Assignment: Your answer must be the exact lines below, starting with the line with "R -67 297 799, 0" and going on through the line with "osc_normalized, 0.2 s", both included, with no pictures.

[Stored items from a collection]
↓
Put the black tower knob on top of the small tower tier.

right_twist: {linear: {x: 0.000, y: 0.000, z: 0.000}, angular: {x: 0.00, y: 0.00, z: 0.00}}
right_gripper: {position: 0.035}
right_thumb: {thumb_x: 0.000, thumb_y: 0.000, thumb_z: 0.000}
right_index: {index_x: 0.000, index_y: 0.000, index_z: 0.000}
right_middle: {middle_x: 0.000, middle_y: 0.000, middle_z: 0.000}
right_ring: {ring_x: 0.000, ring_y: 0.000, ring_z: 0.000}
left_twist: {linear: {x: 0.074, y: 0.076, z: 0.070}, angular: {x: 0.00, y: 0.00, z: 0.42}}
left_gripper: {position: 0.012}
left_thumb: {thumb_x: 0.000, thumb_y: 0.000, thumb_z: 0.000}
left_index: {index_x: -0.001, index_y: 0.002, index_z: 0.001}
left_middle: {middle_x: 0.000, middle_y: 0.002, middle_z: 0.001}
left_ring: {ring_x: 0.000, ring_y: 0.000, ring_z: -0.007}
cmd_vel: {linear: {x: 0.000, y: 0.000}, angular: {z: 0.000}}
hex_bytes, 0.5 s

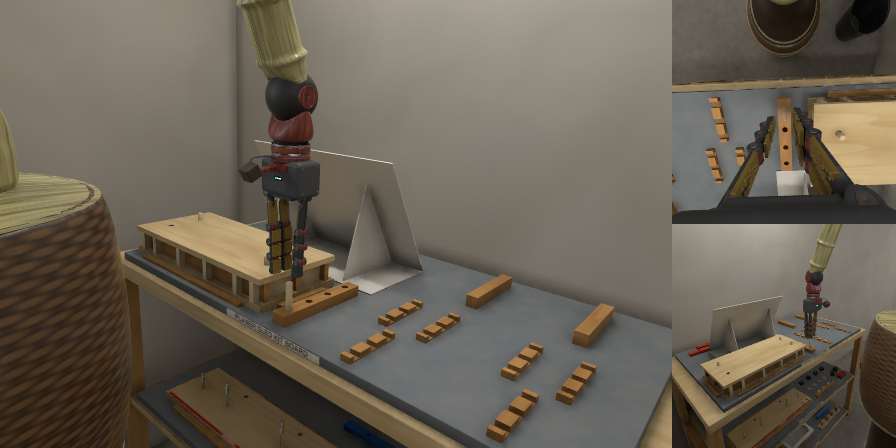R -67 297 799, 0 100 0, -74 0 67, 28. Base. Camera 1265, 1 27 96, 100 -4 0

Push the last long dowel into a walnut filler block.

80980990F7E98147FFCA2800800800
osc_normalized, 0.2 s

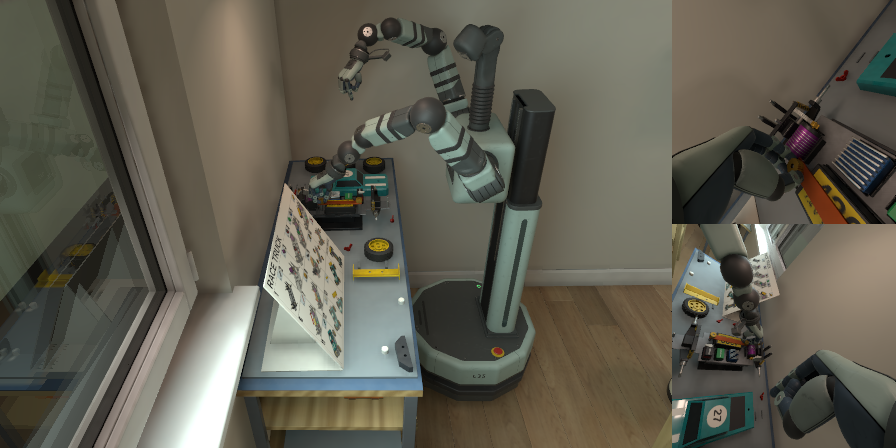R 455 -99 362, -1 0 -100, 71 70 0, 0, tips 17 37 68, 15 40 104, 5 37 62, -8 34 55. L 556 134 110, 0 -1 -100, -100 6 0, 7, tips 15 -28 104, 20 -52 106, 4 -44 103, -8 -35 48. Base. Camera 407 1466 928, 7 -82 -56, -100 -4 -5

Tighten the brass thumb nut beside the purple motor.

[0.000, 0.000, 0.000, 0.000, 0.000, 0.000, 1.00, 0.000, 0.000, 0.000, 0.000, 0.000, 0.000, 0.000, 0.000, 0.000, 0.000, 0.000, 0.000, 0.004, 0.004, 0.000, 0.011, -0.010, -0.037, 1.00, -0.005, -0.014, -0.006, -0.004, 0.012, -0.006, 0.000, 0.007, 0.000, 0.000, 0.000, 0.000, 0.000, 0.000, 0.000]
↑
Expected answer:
R -67 297 799, 0 100 0, -74 0 67, 28. Base. Camera 1265, 1 27 96, 100 -4 0

Push the last long dowel into a walnut filler block.

80980990F7E98147FFCA2800800800
osc_normalized, 0.2 s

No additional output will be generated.